Alive Again

At rare times when fear, furiousness, and frustration ebb as the dominant emotions that I associate with episodic altered consciousness, curiosity rises to fill the void. Moments of clarity bring not only a rush of sensation and cognitive potential, but also a stream of questions concerning my identity and what my precarious situation implies about it. Clearly, at this moment, ‘I’ refers to me, the one who can read a chapter of a book and remember it for longer than three seconds. Surely, it refers to the man who can taste his food, and smell it toו. And it refers to the guy who can play a modest amount of music, has respectable mathematical abilities, and craves independence.

So who the hell is the guy that has been dating my girlfriend for the last seven months, and the better part of the last two years? Obviously, he was I. But he clearly was not all that I entails. And he did not have access to all of my abilities, or all of my memories. And he lived in his parent's house and watched infuriating amounts of television, which you would never catch me doing. The question at hand is that of the relationship between the whole and its parts. In this case, the subject is a fractured consciousness.

According to my neurologist, the right half of my brain, typically my dominant hemisphere, took a beating, along with my working memory, while the left hemisphere continued to function on a very high level. As concerns the memory, it strikes me as intuitive that a person could remain the same person in most ways that seem important despite varying levels of working memory. However, the difference between functioning strongly in both hemispheres and functioning strongly in only one fundamentally alters the way one can think. Granted, any change you make to one’s brain chemistry, on any level can be considered to produce a different person. But at what point is the change substantial enough that it is reasonable to conceive of the changed individual as a completely distinct person, a unique soul, not the conscious being we originally associated with its body?

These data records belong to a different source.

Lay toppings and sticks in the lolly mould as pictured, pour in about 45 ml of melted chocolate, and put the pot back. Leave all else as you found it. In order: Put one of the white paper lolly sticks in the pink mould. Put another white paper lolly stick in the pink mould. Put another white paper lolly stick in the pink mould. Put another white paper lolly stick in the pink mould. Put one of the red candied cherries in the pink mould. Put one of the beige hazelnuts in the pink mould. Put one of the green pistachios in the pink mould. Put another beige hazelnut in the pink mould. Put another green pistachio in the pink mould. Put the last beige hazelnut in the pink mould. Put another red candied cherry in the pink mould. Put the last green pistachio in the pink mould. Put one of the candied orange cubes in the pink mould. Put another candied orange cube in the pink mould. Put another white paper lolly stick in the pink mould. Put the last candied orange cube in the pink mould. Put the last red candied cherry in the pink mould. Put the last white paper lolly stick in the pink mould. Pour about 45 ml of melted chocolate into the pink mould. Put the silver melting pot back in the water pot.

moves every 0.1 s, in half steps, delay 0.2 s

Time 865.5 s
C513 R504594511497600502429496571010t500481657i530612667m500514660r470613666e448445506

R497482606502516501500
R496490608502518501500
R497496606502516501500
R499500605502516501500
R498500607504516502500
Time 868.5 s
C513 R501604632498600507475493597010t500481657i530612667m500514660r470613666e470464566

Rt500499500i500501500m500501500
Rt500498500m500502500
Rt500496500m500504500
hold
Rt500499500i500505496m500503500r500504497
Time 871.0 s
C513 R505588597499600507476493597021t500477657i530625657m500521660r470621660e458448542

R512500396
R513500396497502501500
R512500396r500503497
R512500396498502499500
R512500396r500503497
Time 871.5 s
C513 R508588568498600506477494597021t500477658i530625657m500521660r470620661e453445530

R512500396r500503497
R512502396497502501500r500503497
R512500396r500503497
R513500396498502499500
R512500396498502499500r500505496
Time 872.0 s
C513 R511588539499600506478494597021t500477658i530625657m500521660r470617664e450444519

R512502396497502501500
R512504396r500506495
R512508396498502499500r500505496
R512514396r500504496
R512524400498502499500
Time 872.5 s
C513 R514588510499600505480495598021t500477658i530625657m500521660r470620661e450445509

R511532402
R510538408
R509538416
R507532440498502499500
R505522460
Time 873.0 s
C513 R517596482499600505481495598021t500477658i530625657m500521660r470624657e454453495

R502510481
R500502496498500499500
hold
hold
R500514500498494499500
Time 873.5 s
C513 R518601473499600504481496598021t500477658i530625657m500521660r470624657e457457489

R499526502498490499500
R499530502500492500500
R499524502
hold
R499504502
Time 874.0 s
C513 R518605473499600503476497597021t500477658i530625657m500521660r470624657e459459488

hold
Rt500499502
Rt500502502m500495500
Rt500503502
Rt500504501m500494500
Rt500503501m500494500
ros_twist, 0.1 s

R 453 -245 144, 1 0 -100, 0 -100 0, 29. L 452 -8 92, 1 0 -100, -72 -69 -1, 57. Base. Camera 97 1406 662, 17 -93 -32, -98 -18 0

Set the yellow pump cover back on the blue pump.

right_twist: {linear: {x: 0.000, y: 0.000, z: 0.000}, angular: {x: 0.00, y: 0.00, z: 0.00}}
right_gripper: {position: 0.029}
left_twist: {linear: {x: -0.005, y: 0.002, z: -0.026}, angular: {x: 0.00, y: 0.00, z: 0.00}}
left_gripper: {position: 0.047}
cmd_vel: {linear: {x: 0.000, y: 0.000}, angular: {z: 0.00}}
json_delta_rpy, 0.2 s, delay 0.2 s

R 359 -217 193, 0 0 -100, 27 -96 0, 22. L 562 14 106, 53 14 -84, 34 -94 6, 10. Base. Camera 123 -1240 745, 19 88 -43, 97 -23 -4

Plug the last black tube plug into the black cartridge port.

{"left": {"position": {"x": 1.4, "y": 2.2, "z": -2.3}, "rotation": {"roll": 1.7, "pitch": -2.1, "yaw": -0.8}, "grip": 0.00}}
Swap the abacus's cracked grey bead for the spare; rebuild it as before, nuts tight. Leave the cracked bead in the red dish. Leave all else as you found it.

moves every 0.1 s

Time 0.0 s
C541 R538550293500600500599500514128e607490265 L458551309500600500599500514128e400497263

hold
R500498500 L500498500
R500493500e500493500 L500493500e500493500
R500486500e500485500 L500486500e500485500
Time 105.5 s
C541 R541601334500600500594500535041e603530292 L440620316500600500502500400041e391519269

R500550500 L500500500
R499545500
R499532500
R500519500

At the all too rare times, when I begin a spontaneous and rapid recovery – although I sincerely hope that this time is permanent and, consequently, the last – my first thought, while lying in bed, overwhelmed by my newly discovered powers of cognition, typically, is “Where the $%^& have I been?” The relationship of this “I” to the “I” that only weeks ago screamed “What the $%^& did I do to deserve this?” is incomprehensible, even to the “I” composing this composition.

I would like to ignore these issues of identity and simply shut up and live. But my newly restive mind will not allow me to put these questions to sleep. What right do I, at present, have to provide an account of the experiences from which I, in my present state, only weeks removed from complete incoherence, feel distant? To what extent can I simply resume my life, the one created by someone with far greater cognitive powers than I, and maintained for the last two years by a pitiable schlub?

We all grow, fade, and in many other ways change. But usually this change is continuous and slow enough as to be unnoticeable in the short run. Eventually this change catches up with people in the long run in the form of midlife crises and crises of faith. Sudden moments manifest a change that has long brewed under the surface in the way that earthquakes release tension built over years. But only rarely do neurological events result in unpredictable seismic shifts of both personality and ability. And even less rarely are such events reversible or cyclical. However, for the time being, this is my reality.

Usually the illusion of a stable identity is maintained by the slowness with which any neurological changes take place. In my case, for the time being, any such illusion is out of reach. While the philosophical consequences of my current identity crisis are complicated, the practical implication is straightforward. I wake up each morning, take a minute to find out who I am, and plan my day accordingly. As for my right to take ownership of a past for which only half of me is accountable, I seem to have little choice in the matter. It is the only past I have and however foreign it seems to me, it is more connected to me than to anyone else.